On the other hand, silvicultural decisions should also take into account that small trees might exert undesired effects on dominant trees under drought stress conditions; i.e. in years with ample water supply or on continuously moist sites where tree growth is mainly limited by light, small trees may contribute to stand growth without disadvantageous effects on the dominant trees. So, their elimination may hardly improve the growth of the dominant trees but lower the total stand growth as described by Pretzsch (2005). In dry years or on dry sites, in contrast, those small trees may increase the competition for water and slow down the growth of the tall trees. As they use considerable amounts of water, they may aggravate the drought stress of their taller neighbours and their recovery. So, their removal by thinning might homogenize the stand structure but increase the growth of the valuable future crop trees under stress conditions (Aussenac and Granier 1988; Martín-Benito et al. 2010). Consequently, on dry sites, the thinning of the small trees may increase the stand growth as described by the uni-modal stand density-growth relationship (Assmann 1970). In wet years and on moist sites small trees can still considerably contribute to stand growth; while their contribution to stand growth is greater in dry years and on dry sites, they can become serious competitors to the dominant trees under such conditions. Their elimination may reduce drought stress and bark beetle damage (Wermelinger 2004) and increase stand growth as their tall neighbours can use the water more efficiently (Sohn et al. 2013; Gebhardt et al. 2014). So, if dry years occur frequently, the elimination of small trees will be favourable for the future crop trees on the expense of stand structure. However, if the frequency of dry years is low, their elimination will homogenize stand structure without beneficial effects for the remaining trees. Of course, structural heterogeneity, habitat diversity, risk prevention, potential transformation to uneven-aged structures, are good reasons why small trees may be left in a stand (del Río et al. 2017). However, in view of climate change, elimination of small trees may strengthen growth and resistance of tall trees under water limited conditions.

Conclusions

In mature monospecific and mixed stands of Norway spruce and European beech we found as a general pattern that drought can alter the growth partitioning in favour of small at the expense of tall trees. This can result in a more even growth distribution between trees of different sizes and more heterogeneous stand structures under water limitation compared with moist conditions. Whereas this behaviour was evident and more pronounced in Norway spruce than European beech, we found just tendencies, but no significant differences between monospecific stands and mixed-species stands regarding this behaviour.

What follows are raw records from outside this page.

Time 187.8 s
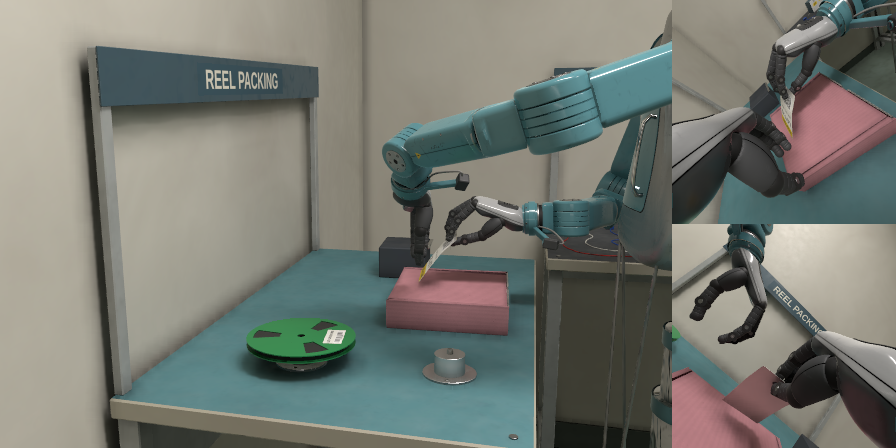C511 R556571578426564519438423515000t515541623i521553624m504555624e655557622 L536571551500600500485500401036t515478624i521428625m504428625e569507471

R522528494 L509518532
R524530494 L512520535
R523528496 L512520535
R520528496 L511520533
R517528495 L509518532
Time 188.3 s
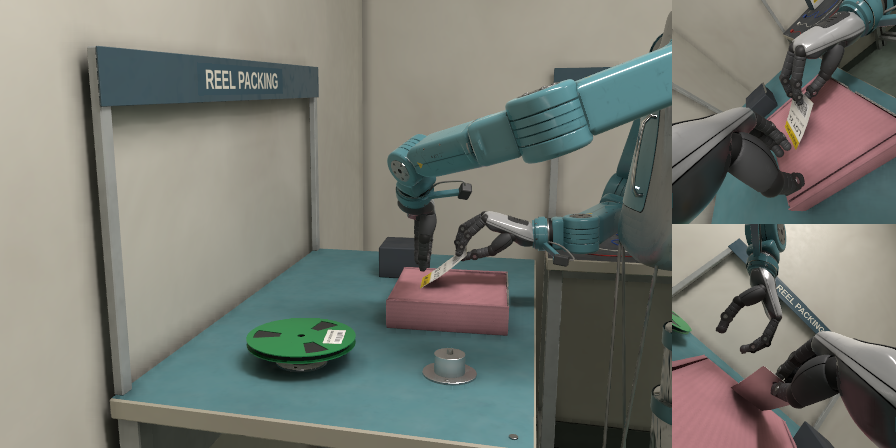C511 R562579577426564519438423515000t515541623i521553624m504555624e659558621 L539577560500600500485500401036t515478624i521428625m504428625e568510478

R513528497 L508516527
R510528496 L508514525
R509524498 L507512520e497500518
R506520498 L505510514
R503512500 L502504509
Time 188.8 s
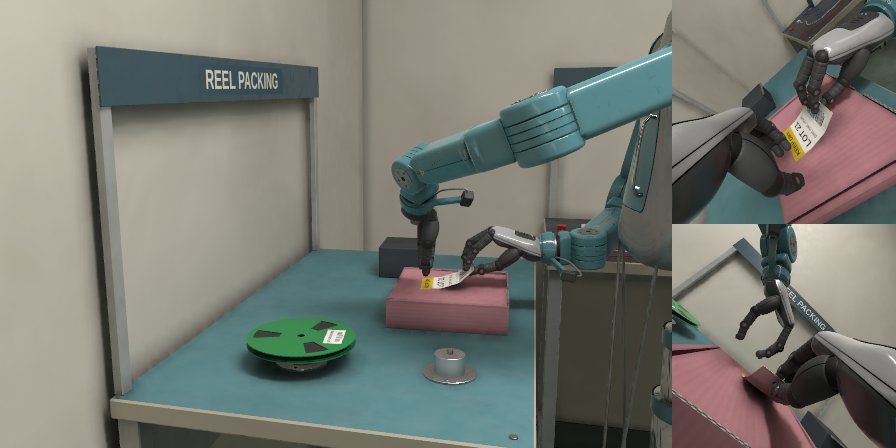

Because of the far-reaching consequences of this water-dependent growth partitioning and population dynamics, future studies should further explore the relationship between water supply and inter-individual growth partitioning on a broader data base. The additional effect of stand density reduction and tree species selection would be of special interest for forestry. Whereas we studied the effect of episodic drought so far, ongoing water retention experiments and transect studies along gradients of water availability might reveal whether more frequent drought events and continuous drought stress may result in stand dynamics as known from permanently dry and continental areas of, e.g., central Spain, southwest USA, and inner South Africa.